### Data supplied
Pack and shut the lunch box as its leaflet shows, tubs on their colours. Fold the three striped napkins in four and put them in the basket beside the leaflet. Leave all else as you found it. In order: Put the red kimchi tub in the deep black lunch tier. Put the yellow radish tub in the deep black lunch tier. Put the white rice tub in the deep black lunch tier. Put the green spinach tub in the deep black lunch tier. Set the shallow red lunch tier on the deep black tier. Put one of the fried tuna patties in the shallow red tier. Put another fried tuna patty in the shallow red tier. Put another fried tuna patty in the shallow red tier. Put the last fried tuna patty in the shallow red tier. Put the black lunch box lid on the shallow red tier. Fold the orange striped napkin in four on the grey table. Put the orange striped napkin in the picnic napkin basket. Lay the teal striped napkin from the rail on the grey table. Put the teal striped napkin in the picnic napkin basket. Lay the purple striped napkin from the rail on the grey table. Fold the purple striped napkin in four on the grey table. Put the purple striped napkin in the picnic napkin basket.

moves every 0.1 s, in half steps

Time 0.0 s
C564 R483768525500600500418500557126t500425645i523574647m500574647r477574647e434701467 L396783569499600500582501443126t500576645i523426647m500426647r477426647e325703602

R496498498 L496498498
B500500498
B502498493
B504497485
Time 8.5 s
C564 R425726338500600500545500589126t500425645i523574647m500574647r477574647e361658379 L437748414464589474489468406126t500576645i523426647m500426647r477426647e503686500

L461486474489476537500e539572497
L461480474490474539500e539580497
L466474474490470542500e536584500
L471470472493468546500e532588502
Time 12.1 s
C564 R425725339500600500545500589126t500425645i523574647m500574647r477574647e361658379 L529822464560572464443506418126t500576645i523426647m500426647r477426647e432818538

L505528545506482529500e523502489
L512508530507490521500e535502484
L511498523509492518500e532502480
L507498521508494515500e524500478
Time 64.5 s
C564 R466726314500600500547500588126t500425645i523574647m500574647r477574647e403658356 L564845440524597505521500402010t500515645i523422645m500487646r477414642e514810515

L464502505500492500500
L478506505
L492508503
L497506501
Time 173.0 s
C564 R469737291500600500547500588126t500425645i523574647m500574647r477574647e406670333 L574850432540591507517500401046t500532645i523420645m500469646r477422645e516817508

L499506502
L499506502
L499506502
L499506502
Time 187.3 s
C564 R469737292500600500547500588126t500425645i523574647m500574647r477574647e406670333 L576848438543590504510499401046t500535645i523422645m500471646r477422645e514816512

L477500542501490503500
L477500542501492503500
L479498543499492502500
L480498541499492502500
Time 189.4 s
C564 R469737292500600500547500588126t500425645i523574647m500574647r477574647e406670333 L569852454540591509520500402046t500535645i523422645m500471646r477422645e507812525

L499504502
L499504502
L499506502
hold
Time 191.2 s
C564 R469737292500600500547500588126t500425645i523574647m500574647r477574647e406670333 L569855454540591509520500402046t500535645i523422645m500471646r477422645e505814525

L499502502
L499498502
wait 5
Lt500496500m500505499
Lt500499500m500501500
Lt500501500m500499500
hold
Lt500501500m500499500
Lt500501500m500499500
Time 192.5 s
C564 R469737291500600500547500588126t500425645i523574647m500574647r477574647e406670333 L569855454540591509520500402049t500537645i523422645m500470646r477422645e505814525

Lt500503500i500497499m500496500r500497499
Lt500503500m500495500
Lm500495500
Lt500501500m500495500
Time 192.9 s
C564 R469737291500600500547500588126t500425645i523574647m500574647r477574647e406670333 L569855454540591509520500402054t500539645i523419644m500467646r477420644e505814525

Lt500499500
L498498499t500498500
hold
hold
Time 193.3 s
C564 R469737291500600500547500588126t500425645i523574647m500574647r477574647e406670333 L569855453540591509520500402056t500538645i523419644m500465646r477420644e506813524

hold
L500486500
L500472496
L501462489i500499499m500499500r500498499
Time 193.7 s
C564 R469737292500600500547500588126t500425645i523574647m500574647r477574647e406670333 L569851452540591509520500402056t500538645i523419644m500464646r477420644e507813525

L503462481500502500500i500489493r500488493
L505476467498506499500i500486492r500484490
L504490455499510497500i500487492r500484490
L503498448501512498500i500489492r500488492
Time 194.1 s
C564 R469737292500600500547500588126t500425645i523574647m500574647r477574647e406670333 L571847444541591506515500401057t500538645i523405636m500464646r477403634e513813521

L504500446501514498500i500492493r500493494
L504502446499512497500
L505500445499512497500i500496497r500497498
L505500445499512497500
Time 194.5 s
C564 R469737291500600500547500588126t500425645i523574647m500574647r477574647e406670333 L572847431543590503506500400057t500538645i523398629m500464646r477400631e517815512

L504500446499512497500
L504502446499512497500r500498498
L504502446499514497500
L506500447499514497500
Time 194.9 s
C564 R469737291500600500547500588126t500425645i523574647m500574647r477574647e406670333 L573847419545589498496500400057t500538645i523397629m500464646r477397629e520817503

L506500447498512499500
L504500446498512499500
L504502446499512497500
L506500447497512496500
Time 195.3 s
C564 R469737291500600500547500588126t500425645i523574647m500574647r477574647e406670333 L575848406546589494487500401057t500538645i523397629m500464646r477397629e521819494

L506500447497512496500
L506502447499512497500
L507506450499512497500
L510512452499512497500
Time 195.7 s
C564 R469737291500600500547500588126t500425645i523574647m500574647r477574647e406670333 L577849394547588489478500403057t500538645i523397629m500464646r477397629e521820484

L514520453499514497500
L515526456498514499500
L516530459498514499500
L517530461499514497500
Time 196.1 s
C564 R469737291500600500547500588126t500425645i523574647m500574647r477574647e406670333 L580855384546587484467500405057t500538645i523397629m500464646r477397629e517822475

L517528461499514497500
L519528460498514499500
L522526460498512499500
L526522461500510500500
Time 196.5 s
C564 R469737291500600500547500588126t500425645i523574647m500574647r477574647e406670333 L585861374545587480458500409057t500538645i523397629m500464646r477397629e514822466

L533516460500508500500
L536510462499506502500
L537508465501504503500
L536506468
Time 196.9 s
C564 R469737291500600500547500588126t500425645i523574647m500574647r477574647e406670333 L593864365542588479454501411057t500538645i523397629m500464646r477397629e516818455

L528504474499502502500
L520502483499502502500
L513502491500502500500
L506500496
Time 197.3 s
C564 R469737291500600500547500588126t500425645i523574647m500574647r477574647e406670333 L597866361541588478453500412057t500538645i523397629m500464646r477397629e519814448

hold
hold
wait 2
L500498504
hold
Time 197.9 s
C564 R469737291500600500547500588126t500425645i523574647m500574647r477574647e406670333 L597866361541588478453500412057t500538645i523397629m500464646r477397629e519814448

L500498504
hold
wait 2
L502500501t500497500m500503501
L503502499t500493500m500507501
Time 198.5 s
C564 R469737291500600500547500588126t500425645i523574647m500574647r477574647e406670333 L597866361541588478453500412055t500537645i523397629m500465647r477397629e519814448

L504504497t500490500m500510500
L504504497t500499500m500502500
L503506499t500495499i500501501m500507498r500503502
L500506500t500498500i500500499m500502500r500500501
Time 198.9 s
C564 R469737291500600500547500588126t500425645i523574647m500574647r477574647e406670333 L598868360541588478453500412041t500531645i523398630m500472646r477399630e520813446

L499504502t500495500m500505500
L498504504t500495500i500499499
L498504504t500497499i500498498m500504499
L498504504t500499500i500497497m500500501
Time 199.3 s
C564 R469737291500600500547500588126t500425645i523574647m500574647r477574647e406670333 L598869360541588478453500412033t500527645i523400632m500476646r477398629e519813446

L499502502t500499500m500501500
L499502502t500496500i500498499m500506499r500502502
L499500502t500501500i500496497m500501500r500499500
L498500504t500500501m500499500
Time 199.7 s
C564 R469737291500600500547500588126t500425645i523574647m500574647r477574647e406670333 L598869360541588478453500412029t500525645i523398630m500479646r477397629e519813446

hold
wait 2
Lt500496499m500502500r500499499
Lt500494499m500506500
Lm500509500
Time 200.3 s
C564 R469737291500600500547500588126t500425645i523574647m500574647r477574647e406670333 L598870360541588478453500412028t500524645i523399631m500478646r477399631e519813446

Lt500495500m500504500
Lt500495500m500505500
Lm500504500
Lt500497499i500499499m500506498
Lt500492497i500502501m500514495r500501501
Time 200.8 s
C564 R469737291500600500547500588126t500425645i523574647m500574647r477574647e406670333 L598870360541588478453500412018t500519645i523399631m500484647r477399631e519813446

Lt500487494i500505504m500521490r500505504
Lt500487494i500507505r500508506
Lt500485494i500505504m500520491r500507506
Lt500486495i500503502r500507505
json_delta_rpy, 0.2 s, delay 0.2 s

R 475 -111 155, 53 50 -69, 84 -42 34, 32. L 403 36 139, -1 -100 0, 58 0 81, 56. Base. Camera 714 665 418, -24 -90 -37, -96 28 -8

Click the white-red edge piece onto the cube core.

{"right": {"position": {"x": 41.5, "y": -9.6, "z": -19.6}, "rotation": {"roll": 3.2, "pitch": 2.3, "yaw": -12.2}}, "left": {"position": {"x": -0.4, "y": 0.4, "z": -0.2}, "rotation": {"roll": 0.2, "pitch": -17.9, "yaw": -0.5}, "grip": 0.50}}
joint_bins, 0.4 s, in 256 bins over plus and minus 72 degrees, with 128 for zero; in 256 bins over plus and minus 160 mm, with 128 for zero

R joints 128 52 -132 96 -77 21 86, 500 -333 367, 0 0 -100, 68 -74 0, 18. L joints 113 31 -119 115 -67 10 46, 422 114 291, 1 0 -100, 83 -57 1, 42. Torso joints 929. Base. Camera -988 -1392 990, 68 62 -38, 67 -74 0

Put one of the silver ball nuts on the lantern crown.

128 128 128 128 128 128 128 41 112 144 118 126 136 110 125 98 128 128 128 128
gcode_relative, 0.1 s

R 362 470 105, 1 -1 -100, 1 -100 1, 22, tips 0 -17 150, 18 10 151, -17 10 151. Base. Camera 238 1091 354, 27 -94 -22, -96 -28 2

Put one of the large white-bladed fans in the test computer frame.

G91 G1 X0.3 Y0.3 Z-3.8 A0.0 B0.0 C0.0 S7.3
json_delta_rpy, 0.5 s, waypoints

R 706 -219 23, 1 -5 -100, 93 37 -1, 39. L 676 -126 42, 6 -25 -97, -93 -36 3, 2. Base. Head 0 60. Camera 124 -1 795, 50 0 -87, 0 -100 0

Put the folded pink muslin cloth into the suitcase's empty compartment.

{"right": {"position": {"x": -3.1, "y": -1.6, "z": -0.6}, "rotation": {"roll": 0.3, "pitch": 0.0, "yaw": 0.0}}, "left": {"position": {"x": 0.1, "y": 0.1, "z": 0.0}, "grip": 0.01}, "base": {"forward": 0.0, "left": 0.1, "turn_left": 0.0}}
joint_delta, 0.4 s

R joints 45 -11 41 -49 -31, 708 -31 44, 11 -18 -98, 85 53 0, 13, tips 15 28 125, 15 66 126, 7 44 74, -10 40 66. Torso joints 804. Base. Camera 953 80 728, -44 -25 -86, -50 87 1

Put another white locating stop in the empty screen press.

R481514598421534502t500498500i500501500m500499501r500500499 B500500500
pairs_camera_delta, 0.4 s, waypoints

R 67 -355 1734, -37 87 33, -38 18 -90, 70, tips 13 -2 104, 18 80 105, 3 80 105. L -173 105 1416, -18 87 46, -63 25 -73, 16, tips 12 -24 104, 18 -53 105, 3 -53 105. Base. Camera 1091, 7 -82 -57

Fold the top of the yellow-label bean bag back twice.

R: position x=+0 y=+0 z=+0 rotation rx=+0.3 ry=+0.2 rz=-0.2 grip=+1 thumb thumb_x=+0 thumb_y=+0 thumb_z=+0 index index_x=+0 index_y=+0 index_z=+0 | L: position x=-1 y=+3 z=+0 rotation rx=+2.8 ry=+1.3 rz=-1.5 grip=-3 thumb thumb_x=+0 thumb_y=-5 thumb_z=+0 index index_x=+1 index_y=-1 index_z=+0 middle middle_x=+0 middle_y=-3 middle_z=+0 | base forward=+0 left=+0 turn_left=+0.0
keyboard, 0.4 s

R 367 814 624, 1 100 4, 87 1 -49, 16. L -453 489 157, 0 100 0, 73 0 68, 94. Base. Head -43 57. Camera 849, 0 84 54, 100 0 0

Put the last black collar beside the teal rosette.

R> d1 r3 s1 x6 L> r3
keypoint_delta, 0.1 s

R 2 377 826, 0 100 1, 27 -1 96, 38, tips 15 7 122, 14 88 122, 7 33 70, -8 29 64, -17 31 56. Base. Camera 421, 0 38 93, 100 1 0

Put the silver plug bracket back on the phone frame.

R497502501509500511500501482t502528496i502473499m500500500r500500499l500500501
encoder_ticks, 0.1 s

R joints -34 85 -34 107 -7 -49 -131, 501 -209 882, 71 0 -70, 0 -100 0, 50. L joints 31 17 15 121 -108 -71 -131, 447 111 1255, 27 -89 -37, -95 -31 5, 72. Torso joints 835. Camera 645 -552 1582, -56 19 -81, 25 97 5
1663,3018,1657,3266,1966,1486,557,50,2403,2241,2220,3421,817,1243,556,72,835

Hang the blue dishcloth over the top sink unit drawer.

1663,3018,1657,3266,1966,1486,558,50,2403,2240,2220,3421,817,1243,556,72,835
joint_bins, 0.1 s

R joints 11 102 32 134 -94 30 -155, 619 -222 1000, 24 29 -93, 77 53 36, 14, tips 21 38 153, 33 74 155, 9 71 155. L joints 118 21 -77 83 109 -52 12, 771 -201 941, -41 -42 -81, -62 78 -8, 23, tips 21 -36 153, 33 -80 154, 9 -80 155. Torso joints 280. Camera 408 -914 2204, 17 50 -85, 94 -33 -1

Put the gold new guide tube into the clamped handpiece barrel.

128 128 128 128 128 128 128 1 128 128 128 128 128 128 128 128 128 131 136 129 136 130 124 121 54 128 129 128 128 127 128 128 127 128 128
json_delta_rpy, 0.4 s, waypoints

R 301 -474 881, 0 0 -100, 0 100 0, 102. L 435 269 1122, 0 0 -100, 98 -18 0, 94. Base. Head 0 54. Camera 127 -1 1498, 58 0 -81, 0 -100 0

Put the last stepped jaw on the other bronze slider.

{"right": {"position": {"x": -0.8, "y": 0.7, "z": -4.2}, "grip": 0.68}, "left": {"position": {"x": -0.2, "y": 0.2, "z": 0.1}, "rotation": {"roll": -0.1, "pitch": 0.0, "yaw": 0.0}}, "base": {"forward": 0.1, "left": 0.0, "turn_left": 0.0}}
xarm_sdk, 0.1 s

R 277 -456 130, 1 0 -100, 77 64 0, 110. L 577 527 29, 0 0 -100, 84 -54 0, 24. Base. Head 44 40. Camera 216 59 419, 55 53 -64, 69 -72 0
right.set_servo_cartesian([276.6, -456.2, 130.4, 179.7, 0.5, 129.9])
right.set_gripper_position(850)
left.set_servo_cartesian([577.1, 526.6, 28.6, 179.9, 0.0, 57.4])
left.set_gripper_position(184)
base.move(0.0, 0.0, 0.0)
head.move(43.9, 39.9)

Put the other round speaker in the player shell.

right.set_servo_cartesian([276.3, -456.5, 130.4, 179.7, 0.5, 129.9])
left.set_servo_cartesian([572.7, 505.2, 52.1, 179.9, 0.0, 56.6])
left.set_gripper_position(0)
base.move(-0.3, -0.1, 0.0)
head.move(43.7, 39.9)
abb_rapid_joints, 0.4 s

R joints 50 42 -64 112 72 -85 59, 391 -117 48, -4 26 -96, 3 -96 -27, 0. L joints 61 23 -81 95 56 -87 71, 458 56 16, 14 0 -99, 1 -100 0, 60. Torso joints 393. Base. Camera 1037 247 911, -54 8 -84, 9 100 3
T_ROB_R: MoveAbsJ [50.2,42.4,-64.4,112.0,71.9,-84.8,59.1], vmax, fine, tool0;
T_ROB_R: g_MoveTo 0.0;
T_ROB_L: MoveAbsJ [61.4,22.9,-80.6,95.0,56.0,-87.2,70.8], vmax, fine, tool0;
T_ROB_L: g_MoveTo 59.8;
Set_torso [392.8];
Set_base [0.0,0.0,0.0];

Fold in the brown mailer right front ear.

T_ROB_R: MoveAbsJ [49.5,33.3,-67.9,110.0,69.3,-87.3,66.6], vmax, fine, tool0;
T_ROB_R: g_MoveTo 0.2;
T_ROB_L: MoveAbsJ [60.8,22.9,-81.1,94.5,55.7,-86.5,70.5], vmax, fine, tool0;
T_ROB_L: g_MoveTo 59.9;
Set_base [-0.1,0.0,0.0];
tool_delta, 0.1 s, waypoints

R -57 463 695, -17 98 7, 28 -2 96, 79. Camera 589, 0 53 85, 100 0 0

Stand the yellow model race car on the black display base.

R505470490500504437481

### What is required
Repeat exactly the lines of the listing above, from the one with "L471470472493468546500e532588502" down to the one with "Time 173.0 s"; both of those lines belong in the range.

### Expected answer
L471470472493468546500e532588502
Time 12.1 s
C564 R425725339500600500545500589126t500425645i523574647m500574647r477574647e361658379 L529822464560572464443506418126t500576645i523426647m500426647r477426647e432818538

L505528545506482529500e523502489
L512508530507490521500e535502484
L511498523509492518500e532502480
L507498521508494515500e524500478
Time 64.5 s
C564 R466726314500600500547500588126t500425645i523574647m500574647r477574647e403658356 L564845440524597505521500402010t500515645i523422645m500487646r477414642e514810515

L464502505500492500500
L478506505
L492508503
L497506501
Time 173.0 s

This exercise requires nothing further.